October 05, 2002
Confessions Of A Malicious Crossover Voter

Silflay Hraka and others have noted the lawsuit in which five of Cynthia McKinney's supporters allege that she was defeated by 'malicious crossover voting' and demand a recount or a revote (I'm not sure which). Their claim is of course nonsense. It is obvious that the vast majority of Republicans who crossed over to vote for Majette did so because they preferred Majette as their representative and knew that -- barring sudden death, severe illness, or incarceration -- whoever won the Democratic primary would be their representative. I can even imagine that a truly malicious Republican might have wished to keep McKinney in Congress to embarrass the Democrats for two more years.

There is such a thing as malicious crossover voting. I have done it myself. When I lived in Alabama in 1992, I asked for a Democratic primary ballot and voted for Jerry Brown. Alabama voted quite late in the primary season, and it was obvious by then that Buchanan and Brown had no chance of beating the front-runners, Bush and Clinton. (All the rest had already fallen by the wayside.) I voted for Brown just to make Clinton's primary victory that tiny bit less impressive, which I thought would have a minuscule but still useful effect in making him less likely to be elected once he was nominated. If I had been a Democrat, I would have asked for a Republican ballot and voted for Buchanan for the same reason. If I had been a Perot voter, I would have had to decide whether I despised Bush or Clinton more, since Alabamans are allowed to vote in either primary, but not both. Rightly or wrongly, I thought that decreasing Clinton's margin of victory would be more effective than increasing Bush's. (I wonder what a statistician or political scientist would say about that?)

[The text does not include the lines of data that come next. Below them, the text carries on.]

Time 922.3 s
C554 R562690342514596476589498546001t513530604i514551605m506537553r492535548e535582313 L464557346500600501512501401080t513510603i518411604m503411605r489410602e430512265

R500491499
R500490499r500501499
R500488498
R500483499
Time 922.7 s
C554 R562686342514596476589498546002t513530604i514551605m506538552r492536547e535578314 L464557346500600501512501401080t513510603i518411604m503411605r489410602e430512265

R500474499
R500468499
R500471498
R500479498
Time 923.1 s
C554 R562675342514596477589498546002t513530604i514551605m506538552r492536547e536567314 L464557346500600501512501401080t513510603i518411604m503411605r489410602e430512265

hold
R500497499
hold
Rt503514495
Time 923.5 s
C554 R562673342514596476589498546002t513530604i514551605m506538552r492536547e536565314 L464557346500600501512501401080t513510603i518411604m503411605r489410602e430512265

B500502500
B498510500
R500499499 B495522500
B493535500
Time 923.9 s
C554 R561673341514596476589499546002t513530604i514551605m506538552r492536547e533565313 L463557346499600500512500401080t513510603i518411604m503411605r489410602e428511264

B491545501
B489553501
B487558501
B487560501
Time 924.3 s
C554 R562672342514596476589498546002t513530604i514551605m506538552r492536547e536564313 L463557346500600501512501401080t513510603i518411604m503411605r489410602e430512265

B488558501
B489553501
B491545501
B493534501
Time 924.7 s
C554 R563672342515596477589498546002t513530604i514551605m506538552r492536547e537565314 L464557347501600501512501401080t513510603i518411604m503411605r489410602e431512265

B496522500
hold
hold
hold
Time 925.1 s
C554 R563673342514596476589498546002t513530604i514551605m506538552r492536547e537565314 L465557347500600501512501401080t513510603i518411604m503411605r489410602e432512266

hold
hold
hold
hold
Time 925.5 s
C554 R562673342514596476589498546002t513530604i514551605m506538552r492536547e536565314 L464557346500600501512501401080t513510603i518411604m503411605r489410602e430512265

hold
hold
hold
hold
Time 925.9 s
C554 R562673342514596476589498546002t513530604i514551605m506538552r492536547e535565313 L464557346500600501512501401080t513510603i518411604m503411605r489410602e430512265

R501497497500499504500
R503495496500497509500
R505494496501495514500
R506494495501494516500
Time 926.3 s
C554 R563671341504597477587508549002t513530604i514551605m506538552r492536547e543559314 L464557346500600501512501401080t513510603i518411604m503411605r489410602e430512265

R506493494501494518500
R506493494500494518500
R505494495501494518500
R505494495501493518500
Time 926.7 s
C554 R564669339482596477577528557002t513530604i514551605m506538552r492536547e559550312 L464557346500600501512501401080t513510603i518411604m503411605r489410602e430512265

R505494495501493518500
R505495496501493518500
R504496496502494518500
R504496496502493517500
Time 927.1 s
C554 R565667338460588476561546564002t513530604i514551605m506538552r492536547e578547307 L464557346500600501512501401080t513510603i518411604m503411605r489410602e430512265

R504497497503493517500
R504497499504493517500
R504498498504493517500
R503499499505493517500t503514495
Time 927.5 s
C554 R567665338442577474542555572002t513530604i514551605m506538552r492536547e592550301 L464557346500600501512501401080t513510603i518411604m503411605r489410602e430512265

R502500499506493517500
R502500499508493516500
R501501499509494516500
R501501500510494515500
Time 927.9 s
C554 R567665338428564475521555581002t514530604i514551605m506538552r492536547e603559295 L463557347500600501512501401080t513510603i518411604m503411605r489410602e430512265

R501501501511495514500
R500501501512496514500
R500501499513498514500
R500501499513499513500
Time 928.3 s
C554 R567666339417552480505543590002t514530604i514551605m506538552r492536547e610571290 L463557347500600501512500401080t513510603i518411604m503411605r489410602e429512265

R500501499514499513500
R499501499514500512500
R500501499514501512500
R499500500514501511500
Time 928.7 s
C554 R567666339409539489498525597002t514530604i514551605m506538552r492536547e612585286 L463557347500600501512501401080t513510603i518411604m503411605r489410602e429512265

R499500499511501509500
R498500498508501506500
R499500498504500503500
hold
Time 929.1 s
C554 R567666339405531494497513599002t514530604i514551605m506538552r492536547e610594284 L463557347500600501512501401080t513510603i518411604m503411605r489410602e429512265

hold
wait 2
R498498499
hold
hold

Perhaps crossover voting in primaries should be eliminated. It would make an interesting debate topic, with (I imagine) plenty of angles to explore. The argument of McKinney's supporters, that it should be eliminated retroactively, seems (to this non-lawyer) morally and constitutionally absurd. Then again, I thought the argument that Torricelli should be allowed to call in a tag-team substitute candidate just because he was losing was absurd.